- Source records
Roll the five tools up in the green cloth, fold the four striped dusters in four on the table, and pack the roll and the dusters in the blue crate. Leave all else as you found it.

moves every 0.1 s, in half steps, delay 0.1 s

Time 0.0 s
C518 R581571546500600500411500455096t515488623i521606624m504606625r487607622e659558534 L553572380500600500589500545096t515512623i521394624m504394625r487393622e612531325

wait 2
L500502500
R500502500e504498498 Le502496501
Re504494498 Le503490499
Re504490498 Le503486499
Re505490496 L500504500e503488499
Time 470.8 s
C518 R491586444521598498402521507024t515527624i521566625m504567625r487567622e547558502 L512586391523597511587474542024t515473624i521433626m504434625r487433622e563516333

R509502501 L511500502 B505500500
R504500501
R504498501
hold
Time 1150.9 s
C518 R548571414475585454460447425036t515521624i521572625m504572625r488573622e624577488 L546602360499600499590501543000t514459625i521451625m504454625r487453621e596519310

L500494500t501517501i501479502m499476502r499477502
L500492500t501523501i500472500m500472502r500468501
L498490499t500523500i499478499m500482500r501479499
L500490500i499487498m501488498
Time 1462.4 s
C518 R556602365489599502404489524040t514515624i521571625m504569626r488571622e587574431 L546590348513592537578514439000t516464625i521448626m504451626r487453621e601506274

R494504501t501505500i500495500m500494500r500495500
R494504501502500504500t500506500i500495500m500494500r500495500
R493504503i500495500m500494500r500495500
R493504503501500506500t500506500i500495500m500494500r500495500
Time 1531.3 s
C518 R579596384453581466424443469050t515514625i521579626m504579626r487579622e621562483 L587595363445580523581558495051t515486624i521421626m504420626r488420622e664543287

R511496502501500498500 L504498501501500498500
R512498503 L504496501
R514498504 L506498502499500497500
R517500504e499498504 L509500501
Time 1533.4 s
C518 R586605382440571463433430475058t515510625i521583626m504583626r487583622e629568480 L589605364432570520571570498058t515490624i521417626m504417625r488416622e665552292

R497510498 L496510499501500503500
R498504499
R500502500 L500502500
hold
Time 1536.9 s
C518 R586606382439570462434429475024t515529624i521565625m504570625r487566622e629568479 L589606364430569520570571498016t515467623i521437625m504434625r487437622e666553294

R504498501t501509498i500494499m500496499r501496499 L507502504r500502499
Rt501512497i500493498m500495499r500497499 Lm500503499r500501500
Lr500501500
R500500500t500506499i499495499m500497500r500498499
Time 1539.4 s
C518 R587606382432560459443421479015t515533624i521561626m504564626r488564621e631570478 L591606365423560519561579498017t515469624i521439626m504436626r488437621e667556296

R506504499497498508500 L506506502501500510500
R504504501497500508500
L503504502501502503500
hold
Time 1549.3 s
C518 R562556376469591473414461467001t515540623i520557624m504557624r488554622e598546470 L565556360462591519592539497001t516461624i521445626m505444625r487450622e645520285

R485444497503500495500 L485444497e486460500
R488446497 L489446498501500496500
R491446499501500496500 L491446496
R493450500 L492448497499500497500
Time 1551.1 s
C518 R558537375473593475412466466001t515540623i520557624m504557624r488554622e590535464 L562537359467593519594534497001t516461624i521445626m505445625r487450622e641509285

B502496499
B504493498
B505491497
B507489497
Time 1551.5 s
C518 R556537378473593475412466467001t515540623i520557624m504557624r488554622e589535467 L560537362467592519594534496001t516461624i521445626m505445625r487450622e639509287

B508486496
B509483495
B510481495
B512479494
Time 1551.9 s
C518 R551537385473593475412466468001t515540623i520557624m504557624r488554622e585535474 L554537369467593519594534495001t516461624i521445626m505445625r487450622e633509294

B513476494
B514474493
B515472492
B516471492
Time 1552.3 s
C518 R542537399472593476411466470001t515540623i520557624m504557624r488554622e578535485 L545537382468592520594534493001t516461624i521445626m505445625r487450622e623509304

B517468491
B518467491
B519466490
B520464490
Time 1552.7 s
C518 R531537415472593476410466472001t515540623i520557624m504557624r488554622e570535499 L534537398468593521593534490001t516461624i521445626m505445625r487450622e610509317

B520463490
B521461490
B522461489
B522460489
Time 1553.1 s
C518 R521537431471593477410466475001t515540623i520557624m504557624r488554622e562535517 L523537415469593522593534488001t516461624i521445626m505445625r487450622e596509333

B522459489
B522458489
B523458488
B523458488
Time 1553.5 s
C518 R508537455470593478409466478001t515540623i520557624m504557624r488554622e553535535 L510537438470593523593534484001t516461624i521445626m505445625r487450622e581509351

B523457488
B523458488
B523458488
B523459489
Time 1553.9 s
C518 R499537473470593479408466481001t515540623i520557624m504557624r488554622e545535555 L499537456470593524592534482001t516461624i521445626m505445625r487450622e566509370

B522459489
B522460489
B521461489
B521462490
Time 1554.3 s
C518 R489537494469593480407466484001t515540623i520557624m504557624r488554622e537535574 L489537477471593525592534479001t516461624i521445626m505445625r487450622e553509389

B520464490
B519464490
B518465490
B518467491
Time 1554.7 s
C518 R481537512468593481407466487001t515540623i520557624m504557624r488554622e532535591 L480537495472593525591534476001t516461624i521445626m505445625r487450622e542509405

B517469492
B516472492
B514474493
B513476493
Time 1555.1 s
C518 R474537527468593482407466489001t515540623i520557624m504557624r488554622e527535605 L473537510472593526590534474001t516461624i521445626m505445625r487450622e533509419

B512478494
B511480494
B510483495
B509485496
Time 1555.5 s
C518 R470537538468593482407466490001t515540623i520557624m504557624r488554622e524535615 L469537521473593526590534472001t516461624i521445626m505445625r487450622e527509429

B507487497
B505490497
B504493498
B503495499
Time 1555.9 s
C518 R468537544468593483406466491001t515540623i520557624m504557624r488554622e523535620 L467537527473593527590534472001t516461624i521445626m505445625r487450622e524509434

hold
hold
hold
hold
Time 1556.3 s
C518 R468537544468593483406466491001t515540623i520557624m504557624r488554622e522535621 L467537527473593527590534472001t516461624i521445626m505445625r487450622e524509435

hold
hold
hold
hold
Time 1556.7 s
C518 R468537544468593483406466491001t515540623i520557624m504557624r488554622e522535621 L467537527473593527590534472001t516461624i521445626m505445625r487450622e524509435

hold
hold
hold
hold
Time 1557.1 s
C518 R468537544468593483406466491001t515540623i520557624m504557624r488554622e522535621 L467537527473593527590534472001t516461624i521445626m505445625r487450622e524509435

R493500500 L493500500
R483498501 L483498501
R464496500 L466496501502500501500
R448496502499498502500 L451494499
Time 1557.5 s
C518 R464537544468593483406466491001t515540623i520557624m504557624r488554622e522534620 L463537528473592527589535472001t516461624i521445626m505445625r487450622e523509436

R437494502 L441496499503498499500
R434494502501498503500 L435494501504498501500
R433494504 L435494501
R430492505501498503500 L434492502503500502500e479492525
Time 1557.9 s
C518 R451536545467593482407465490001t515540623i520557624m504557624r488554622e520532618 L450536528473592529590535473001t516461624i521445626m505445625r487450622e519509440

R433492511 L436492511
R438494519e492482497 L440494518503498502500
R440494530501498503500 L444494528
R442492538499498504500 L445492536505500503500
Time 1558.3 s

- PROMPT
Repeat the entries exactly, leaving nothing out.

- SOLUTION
Roll the five tools up in the green cloth, fold the four striped dusters in four on the table, and pack the roll and the dusters in the blue crate. Leave all else as you found it.

moves every 0.1 s, in half steps, delay 0.1 s

Time 0.0 s
C518 R581571546500600500411500455096t515488623i521606624m504606625r487607622e659558534 L553572380500600500589500545096t515512623i521394624m504394625r487393622e612531325

wait 2
L500502500
R500502500e504498498 Le502496501
Re504494498 Le503490499
Re504490498 Le503486499
Re505490496 L500504500e503488499
Time 470.8 s
C518 R491586444521598498402521507024t515527624i521566625m504567625r487567622e547558502 L512586391523597511587474542024t515473624i521433626m504434625r487433622e563516333

R509502501 L511500502 B505500500
R504500501
R504498501
hold
Time 1150.9 s
C518 R548571414475585454460447425036t515521624i521572625m504572625r488573622e624577488 L546602360499600499590501543000t514459625i521451625m504454625r487453621e596519310

L500494500t501517501i501479502m499476502r499477502
L500492500t501523501i500472500m500472502r500468501
L498490499t500523500i499478499m500482500r501479499
L500490500i499487498m501488498
Time 1462.4 s
C518 R556602365489599502404489524040t514515624i521571625m504569626r488571622e587574431 L546590348513592537578514439000t516464625i521448626m504451626r487453621e601506274

R494504501t501505500i500495500m500494500r500495500
R494504501502500504500t500506500i500495500m500494500r500495500
R493504503i500495500m500494500r500495500
R493504503501500506500t500506500i500495500m500494500r500495500
Time 1531.3 s
C518 R579596384453581466424443469050t515514625i521579626m504579626r487579622e621562483 L587595363445580523581558495051t515486624i521421626m504420626r488420622e664543287

R511496502501500498500 L504498501501500498500
R512498503 L504496501
R514498504 L506498502499500497500
R517500504e499498504 L509500501
Time 1533.4 s
C518 R586605382440571463433430475058t515510625i521583626m504583626r487583622e629568480 L589605364432570520571570498058t515490624i521417626m504417625r488416622e665552292

R497510498 L496510499501500503500
R498504499
R500502500 L500502500
hold
Time 1536.9 s
C518 R586606382439570462434429475024t515529624i521565625m504570625r487566622e629568479 L589606364430569520570571498016t515467623i521437625m504434625r487437622e666553294

R504498501t501509498i500494499m500496499r501496499 L507502504r500502499
Rt501512497i500493498m500495499r500497499 Lm500503499r500501500
Lr500501500
R500500500t500506499i499495499m500497500r500498499
Time 1539.4 s
C518 R587606382432560459443421479015t515533624i521561626m504564626r488564621e631570478 L591606365423560519561579498017t515469624i521439626m504436626r488437621e667556296

R506504499497498508500 L506506502501500510500
R504504501497500508500
L503504502501502503500
hold
Time 1549.3 s
C518 R562556376469591473414461467001t515540623i520557624m504557624r488554622e598546470 L565556360462591519592539497001t516461624i521445626m505444625r487450622e645520285

R485444497503500495500 L485444497e486460500
R488446497 L489446498501500496500
R491446499501500496500 L491446496
R493450500 L492448497499500497500
Time 1551.1 s
C518 R558537375473593475412466466001t515540623i520557624m504557624r488554622e590535464 L562537359467593519594534497001t516461624i521445626m505445625r487450622e641509285

B502496499
B504493498
B505491497
B507489497
Time 1551.5 s
C518 R556537378473593475412466467001t515540623i520557624m504557624r488554622e589535467 L560537362467592519594534496001t516461624i521445626m505445625r487450622e639509287

B508486496
B509483495
B510481495
B512479494
Time 1551.9 s
C518 R551537385473593475412466468001t515540623i520557624m504557624r488554622e585535474 L554537369467593519594534495001t516461624i521445626m505445625r487450622e633509294

B513476494
B514474493
B515472492
B516471492
Time 1552.3 s
C518 R542537399472593476411466470001t515540623i520557624m504557624r488554622e578535485 L545537382468592520594534493001t516461624i521445626m505445625r487450622e623509304

B517468491
B518467491
B519466490
B520464490
Time 1552.7 s
C518 R531537415472593476410466472001t515540623i520557624m504557624r488554622e570535499 L534537398468593521593534490001t516461624i521445626m505445625r487450622e610509317

B520463490
B521461490
B522461489
B522460489
Time 1553.1 s
C518 R521537431471593477410466475001t515540623i520557624m504557624r488554622e562535517 L523537415469593522593534488001t516461624i521445626m505445625r487450622e596509333

B522459489
B522458489
B523458488
B523458488
Time 1553.5 s
C518 R508537455470593478409466478001t515540623i520557624m504557624r488554622e553535535 L510537438470593523593534484001t516461624i521445626m505445625r487450622e581509351

B523457488
B523458488
B523458488
B523459489
Time 1553.9 s
C518 R499537473470593479408466481001t515540623i520557624m504557624r488554622e545535555 L499537456470593524592534482001t516461624i521445626m505445625r487450622e566509370

B522459489
B522460489
B521461489
B521462490
Time 1554.3 s
C518 R489537494469593480407466484001t515540623i520557624m504557624r488554622e537535574 L489537477471593525592534479001t516461624i521445626m505445625r487450622e553509389

B520464490
B519464490
B518465490
B518467491
Time 1554.7 s
C518 R481537512468593481407466487001t515540623i520557624m504557624r488554622e532535591 L480537495472593525591534476001t516461624i521445626m505445625r487450622e542509405

B517469492
B516472492
B514474493
B513476493
Time 1555.1 s
C518 R474537527468593482407466489001t515540623i520557624m504557624r488554622e527535605 L473537510472593526590534474001t516461624i521445626m505445625r487450622e533509419

B512478494
B511480494
B510483495
B509485496
Time 1555.5 s
C518 R470537538468593482407466490001t515540623i520557624m504557624r488554622e524535615 L469537521473593526590534472001t516461624i521445626m505445625r487450622e527509429

B507487497
B505490497
B504493498
B503495499
Time 1555.9 s
C518 R468537544468593483406466491001t515540623i520557624m504557624r488554622e523535620 L467537527473593527590534472001t516461624i521445626m505445625r487450622e524509434

hold
hold
hold
hold
Time 1556.3 s
C518 R468537544468593483406466491001t515540623i520557624m504557624r488554622e522535621 L467537527473593527590534472001t516461624i521445626m505445625r487450622e524509435

hold
hold
hold
hold
Time 1556.7 s
C518 R468537544468593483406466491001t515540623i520557624m504557624r488554622e522535621 L467537527473593527590534472001t516461624i521445626m505445625r487450622e524509435

hold
hold
hold
hold
Time 1557.1 s
C518 R468537544468593483406466491001t515540623i520557624m504557624r488554622e522535621 L467537527473593527590534472001t516461624i521445626m505445625r487450622e524509435

R493500500 L493500500
R483498501 L483498501
R464496500 L466496501502500501500
R448496502499498502500 L451494499
Time 1557.5 s
C518 R464537544468593483406466491001t515540623i520557624m504557624r488554622e522534620 L463537528473592527589535472001t516461624i521445626m505445625r487450622e523509436

R437494502 L441496499503498499500
R434494502501498503500 L435494501504498501500
R433494504 L435494501
R430492505501498503500 L434492502503500502500e479492525
Time 1557.9 s
C518 R451536545467593482407465490001t515540623i520557624m504557624r488554622e520532618 L450536528473592529590535473001t516461624i521445626m505445625r487450622e519509440

R433492511 L436492511
R438494519e492482497 L440494518503498502500
R440494530501498503500 L444494528
R442492538499498504500 L445492536505500503500
Time 1558.3 s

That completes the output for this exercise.